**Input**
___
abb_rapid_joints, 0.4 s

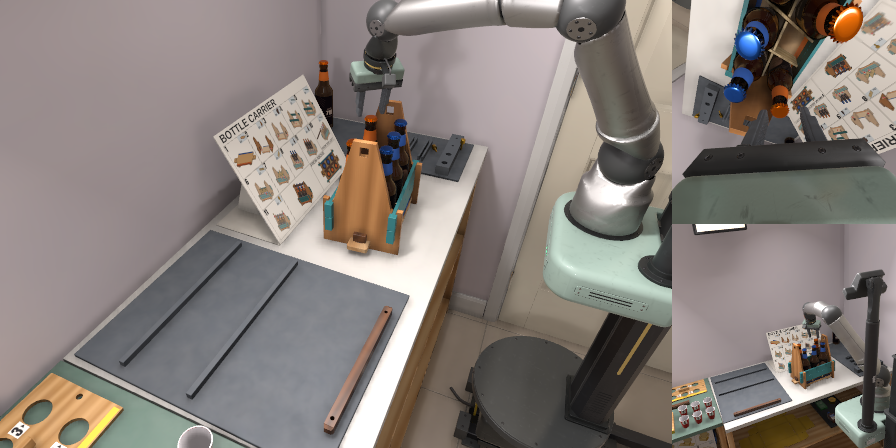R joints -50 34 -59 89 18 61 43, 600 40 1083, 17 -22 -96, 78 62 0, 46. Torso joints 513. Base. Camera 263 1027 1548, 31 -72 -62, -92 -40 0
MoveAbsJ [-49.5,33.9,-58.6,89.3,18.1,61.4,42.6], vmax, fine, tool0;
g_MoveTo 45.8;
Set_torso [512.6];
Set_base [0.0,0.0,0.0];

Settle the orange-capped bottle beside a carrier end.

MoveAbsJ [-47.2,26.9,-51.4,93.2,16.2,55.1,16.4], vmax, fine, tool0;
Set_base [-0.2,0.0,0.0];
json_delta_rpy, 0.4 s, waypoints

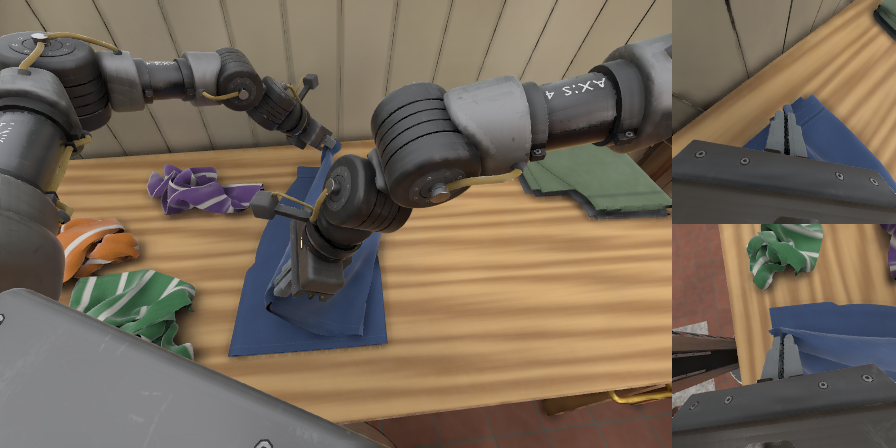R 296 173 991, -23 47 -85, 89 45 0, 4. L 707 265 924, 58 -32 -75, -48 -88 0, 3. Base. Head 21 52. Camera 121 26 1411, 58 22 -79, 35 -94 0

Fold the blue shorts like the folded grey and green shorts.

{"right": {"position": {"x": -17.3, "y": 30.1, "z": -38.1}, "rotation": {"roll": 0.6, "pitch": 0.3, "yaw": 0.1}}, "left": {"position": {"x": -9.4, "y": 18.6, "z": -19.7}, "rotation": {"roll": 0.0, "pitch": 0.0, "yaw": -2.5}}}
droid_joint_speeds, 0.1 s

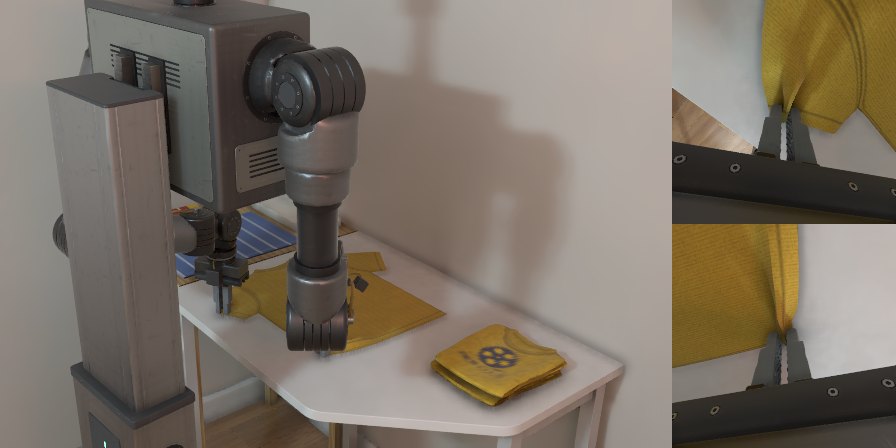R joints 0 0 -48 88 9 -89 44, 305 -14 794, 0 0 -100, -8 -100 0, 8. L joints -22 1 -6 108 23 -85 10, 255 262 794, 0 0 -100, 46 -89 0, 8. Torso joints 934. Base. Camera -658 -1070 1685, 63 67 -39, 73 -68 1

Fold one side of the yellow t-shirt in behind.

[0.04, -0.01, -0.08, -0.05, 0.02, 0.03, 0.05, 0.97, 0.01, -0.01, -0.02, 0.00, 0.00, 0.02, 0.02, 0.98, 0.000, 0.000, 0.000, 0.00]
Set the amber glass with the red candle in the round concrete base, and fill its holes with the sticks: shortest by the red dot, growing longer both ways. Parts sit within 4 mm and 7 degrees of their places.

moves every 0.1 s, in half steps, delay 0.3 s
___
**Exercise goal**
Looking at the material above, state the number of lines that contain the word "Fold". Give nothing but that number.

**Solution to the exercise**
2